6. A method of making a lining for a gasifier chamber, comprising:

placing a plurality of refractory bricks about a perimeter of a gasifier each of the plurality of refractory bricks comprising a cold face, and a hot face opposite the cold face, the hot face being shorter in length than the cold face; and

interspersing a plurality of tapered mortar joints between the plurality of refractory bricks such that each tapered mortar joint is thicker at the hot face of a refractory brick than at the cold face of a refractory brick.

7. The method of claim 6, wherein each tapered mortar joint of the plurality of tapered mortar joints tapers uniformly from the hot face of a refractory brick to the cold face of a refractory brick.

8. The method of claim 7, wherein each tapered mortar joint of the plurality of tapered mortar joints is uniform in thickness near the cold face, and tapered near the hot face.

9. The method of claim 8, wherein each tapered mortar joint of the plurality of tapered mortar joints has a taper angle between approximately 0 degrees and approximately 20 degrees.

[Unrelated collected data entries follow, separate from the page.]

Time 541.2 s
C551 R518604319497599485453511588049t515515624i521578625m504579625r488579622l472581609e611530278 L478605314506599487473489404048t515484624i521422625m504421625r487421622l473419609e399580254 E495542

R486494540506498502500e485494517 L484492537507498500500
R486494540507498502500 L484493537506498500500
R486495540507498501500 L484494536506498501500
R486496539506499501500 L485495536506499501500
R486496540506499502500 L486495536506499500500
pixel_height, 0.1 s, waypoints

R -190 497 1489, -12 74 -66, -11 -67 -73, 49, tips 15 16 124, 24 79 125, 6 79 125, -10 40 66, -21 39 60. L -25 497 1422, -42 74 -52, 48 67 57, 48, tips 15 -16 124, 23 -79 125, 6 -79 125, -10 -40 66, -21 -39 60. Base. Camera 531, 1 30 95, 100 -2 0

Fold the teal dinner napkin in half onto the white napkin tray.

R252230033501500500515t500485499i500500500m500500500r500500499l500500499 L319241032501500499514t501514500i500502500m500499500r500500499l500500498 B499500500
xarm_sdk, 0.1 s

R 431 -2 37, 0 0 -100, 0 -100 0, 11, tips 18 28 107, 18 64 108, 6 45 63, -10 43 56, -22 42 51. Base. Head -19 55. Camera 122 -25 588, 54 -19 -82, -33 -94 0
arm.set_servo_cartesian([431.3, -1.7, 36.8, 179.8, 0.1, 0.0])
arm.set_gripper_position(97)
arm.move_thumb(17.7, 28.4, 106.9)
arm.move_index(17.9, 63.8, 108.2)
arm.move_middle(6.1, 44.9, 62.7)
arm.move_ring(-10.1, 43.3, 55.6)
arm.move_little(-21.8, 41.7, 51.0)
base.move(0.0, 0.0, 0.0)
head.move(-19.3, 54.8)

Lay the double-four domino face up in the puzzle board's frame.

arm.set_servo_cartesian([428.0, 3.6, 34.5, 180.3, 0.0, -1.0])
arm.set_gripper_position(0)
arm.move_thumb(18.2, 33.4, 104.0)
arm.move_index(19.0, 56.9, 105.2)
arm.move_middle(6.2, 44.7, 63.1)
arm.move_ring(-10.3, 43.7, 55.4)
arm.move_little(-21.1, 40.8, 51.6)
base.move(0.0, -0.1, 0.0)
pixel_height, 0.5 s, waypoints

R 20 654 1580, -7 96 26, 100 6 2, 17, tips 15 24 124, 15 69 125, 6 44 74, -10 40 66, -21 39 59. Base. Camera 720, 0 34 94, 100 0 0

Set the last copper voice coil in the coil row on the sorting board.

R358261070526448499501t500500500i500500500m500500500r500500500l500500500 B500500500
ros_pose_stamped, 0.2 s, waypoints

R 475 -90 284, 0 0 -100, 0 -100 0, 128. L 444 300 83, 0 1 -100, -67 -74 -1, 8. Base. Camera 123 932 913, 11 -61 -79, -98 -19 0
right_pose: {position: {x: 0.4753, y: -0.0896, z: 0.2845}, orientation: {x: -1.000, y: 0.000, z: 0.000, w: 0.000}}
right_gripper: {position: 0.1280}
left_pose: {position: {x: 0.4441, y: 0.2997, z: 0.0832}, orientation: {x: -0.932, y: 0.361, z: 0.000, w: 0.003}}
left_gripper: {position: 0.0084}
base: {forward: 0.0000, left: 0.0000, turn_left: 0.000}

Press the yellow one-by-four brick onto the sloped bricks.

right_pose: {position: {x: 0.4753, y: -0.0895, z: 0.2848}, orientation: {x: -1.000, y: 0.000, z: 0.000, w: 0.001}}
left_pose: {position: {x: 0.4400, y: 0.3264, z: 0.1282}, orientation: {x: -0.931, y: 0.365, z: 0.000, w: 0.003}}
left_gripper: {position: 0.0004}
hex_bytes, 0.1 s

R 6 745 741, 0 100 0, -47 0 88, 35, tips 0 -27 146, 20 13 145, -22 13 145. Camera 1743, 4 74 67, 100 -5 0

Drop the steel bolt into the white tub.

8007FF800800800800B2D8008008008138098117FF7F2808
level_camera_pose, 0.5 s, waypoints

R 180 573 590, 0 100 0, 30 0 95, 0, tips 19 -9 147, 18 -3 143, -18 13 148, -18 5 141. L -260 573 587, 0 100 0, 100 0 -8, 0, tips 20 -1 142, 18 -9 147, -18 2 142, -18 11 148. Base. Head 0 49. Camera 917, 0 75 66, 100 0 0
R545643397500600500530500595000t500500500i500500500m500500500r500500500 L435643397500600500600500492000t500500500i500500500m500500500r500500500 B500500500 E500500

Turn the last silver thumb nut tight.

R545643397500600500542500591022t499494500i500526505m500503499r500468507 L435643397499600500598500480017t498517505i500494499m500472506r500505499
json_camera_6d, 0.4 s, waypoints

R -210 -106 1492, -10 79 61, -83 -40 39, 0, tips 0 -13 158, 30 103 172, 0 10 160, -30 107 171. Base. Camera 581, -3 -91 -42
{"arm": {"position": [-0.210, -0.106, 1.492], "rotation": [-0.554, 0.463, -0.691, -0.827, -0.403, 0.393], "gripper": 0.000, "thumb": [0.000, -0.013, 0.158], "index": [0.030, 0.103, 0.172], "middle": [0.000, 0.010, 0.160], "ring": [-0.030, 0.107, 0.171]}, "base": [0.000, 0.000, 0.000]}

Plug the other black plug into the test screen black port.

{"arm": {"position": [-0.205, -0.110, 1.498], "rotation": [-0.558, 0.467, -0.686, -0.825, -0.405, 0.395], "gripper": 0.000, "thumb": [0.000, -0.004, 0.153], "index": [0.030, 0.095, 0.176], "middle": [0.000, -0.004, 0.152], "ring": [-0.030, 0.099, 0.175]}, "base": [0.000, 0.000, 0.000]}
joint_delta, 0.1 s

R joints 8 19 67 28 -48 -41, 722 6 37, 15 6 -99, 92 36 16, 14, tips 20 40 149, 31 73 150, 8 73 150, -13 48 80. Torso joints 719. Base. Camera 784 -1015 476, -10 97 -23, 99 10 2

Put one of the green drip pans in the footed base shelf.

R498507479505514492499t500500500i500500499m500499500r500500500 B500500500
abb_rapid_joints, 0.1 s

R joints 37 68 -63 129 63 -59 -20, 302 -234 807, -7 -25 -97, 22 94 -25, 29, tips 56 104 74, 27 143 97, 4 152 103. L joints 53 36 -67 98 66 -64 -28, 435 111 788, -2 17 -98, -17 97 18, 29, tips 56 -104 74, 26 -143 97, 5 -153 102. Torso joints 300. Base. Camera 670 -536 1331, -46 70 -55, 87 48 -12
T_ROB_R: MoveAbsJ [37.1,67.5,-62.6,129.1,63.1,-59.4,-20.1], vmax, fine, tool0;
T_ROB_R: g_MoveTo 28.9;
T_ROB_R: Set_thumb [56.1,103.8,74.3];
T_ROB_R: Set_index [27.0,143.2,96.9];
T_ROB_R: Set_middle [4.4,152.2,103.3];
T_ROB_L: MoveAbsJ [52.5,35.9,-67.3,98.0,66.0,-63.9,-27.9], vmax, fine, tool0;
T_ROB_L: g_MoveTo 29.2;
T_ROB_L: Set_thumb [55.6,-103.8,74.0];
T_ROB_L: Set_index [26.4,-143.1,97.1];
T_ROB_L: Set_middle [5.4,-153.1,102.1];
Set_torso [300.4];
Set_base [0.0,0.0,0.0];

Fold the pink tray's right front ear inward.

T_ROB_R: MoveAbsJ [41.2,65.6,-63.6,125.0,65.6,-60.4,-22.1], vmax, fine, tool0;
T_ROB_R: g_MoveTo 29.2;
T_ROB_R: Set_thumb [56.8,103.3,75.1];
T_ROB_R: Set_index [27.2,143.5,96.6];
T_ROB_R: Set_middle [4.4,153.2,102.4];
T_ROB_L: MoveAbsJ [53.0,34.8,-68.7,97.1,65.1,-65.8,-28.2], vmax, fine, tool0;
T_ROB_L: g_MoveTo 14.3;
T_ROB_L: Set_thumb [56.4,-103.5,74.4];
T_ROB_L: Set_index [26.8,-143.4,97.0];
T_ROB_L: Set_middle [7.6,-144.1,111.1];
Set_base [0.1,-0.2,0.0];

10. A refractory brick, comprising:

a cold face;

a hot face opposite the cold face, wherein the hot face is shorter in length than the cold face; and

at least one surface extending from the cold face to the hot face, wherein the at least one surface is angled to accommodate the difference in length between the cold face and the hot face.

11. The refractory brick of claim 10, wherein the at least one surface is angled uniformly from the cold face to the hot face.

12. The refractory brick of claim 11, wherein the angle between the at least one surface and the hot face is between approximately 90 degrees and 95 degrees.

13. The refractory brick of claim 10, wherein the at least one surface is perpendicular to the cold face, and angled with respect to the hot face.

14. The refractory brick of claim 13, wherein the angle between the at least one surface and the hot face is between approximately 90 degrees and approximately 110 degrees.